On the other hand, the Court believes that depriving the Plaintiff of a speedy resolution of his Monell claims would significantly prejudice him and would not serve the interests of justice. The City argues that Plaintiff will not be prejudiced by bifurcation because "Plaintiff is not entitled to recover any additional compensatory damages if he prevails against the City on his Monell claims after a finding of liability against Defendant Officers." [Dkt. 44 at 13.] This argument presupposes that Plaintiff's only interest in this case is monetary. As another court in this district noted when ruling on a motion to bifurcate in one of the aforementioned companion cases, Plaintiff "has a profound interest in pursuing his claims with an eye toward institutional reform," and "a judgment naming the city itself and holding it responsible for its policies may have a greater deterrent effect than a judgment against a police officer that is paid by the city." Gomez v.
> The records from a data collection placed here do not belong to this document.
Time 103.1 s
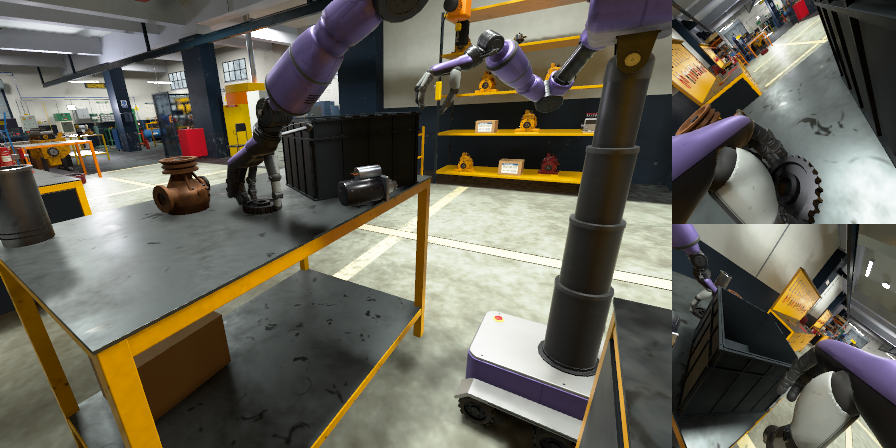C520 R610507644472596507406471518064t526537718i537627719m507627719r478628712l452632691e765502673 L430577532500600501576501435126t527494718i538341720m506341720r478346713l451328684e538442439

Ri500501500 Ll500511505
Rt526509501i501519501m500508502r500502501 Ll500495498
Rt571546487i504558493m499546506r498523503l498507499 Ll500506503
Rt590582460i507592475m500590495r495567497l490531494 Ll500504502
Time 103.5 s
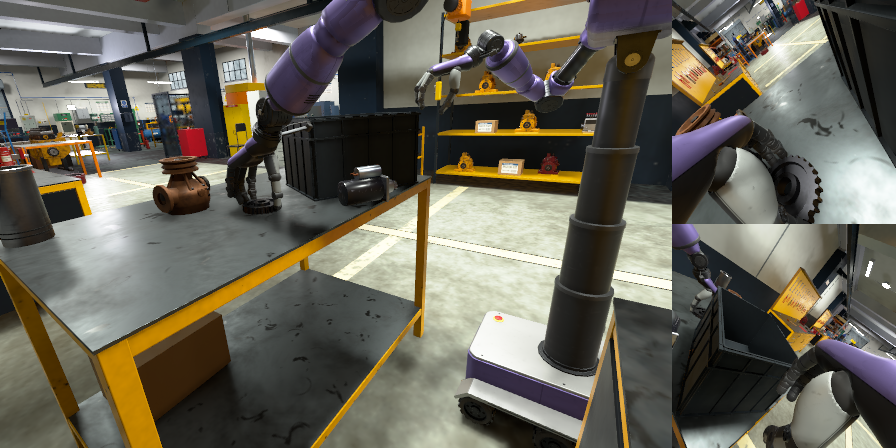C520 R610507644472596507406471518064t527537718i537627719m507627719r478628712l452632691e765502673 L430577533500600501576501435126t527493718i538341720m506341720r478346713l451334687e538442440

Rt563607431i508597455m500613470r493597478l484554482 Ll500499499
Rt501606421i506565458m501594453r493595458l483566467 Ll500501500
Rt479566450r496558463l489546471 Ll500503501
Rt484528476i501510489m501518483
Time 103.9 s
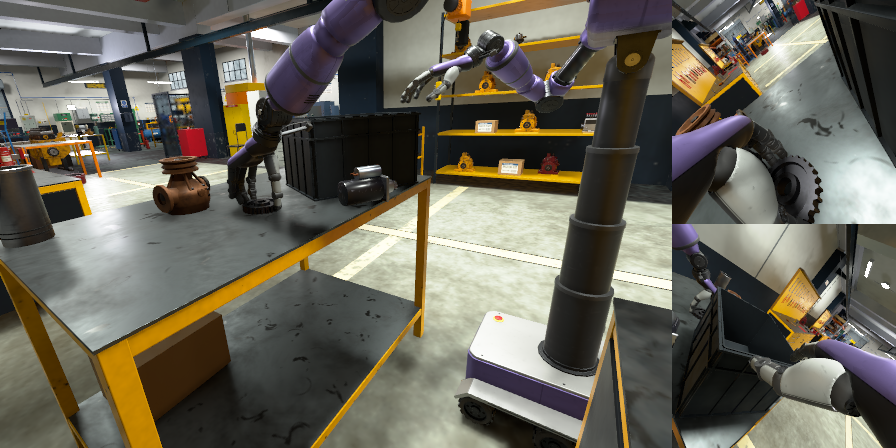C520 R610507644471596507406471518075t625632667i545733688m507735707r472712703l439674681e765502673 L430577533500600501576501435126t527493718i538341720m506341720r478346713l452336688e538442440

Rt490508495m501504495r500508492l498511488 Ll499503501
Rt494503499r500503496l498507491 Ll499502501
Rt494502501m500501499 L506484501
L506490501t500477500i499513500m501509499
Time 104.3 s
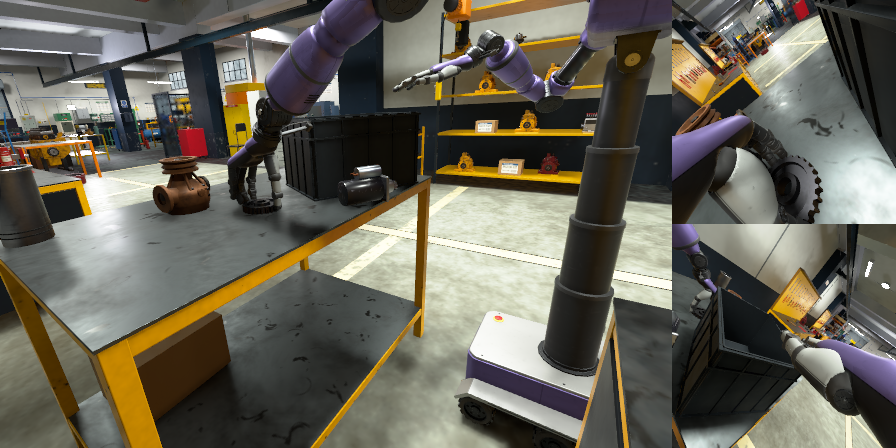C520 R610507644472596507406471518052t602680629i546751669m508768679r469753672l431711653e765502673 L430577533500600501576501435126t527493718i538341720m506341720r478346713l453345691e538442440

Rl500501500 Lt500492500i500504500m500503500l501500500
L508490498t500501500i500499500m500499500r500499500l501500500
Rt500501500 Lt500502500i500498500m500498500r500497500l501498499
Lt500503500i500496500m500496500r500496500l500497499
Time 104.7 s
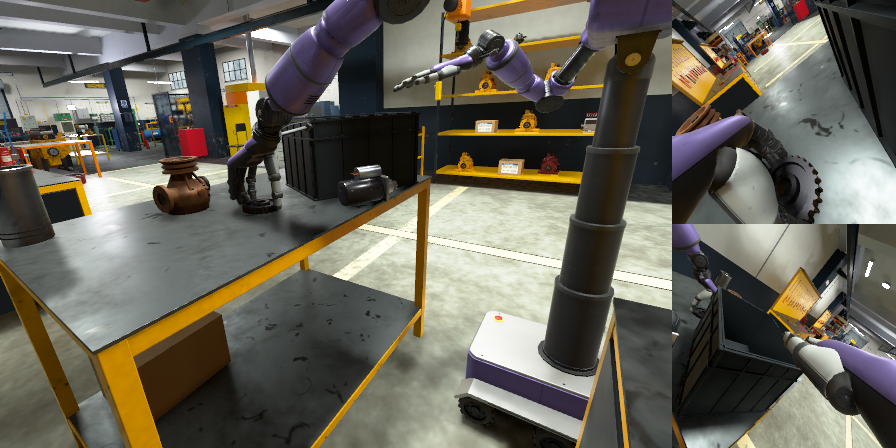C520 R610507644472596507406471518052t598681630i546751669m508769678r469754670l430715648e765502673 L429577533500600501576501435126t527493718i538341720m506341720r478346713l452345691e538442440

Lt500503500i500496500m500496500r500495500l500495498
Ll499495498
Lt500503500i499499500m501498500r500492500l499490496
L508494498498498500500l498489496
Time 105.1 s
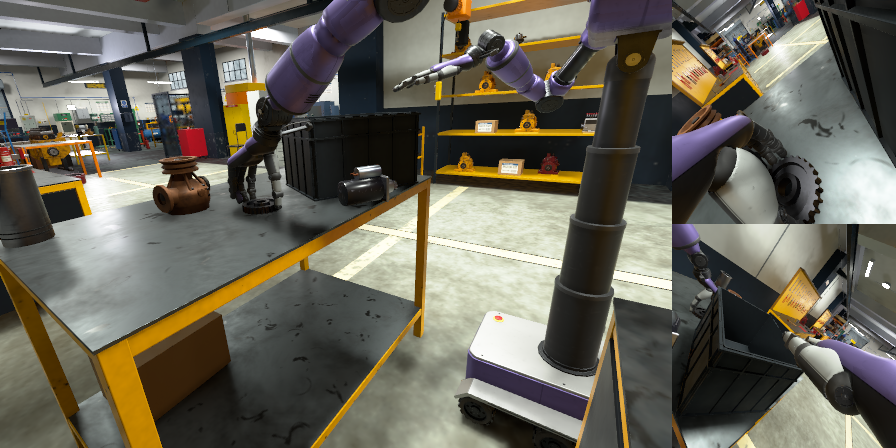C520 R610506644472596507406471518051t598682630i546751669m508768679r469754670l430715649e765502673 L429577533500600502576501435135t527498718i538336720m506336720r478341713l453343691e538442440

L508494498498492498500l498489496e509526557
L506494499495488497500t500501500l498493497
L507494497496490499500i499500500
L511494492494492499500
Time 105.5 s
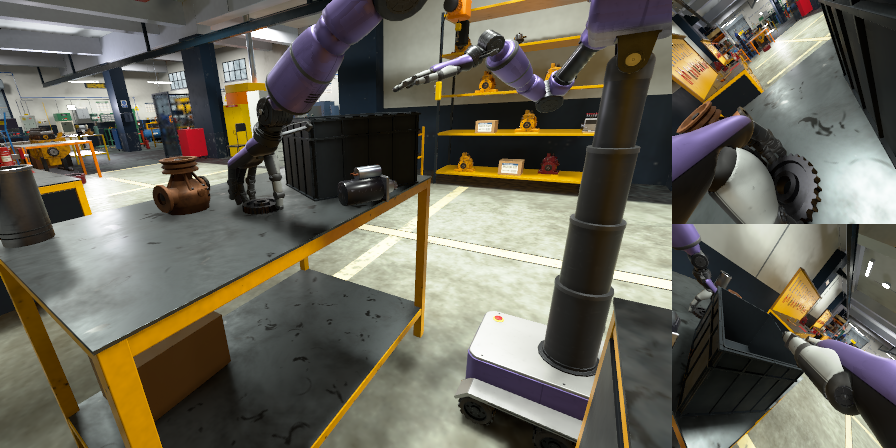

Guevara, 18-cv-3335, (N.D. Ill. Apr. 8, 2019). The Court finds that delaying resolution of that goal by bifurcating and staying Monell discovery would prejudice Plaintiff more significantly than the City at this time. As such, the Court denies the motion to bifurcate. However, that denial is without prejudice, and the Court believes that a renewed motion to bifurcate trial might be viable after the case progresses through discovery and any dispositive motions.

CONCLUSION

For the reasons discussed above, Defendant City of Chicago's (the "City") Motion to Bifurcate Monell Claim [44] is denied without prejudice. The parties are ordered to file a proposed discovery schedule to the Court's proposed order inbox by 9/18/19.

FootNotes


1. Although the Court need not reach this issue, it does not believe that bifurcating this matter would serve the interests of judicial economy. Holding two trials, several years apart, and two distinct and consecutive rounds of discovery would not lessen the time this case took to resolve or the burden on the Court. Moreover, the Court has found that bifurcating Monell discovery invariably leads to fighting over whether discovery requests are properly noticed as non-Monell discovery, thereby increasing the cost to the parties and the burden on the Court. Finally, as the Court has noted above, the City should have already done much of the necessary groundwork for Monell discovery in the other similar cases that are progressing through other courts in this district, which will cut the time, burden, and expense on the City to produce Monell discovery.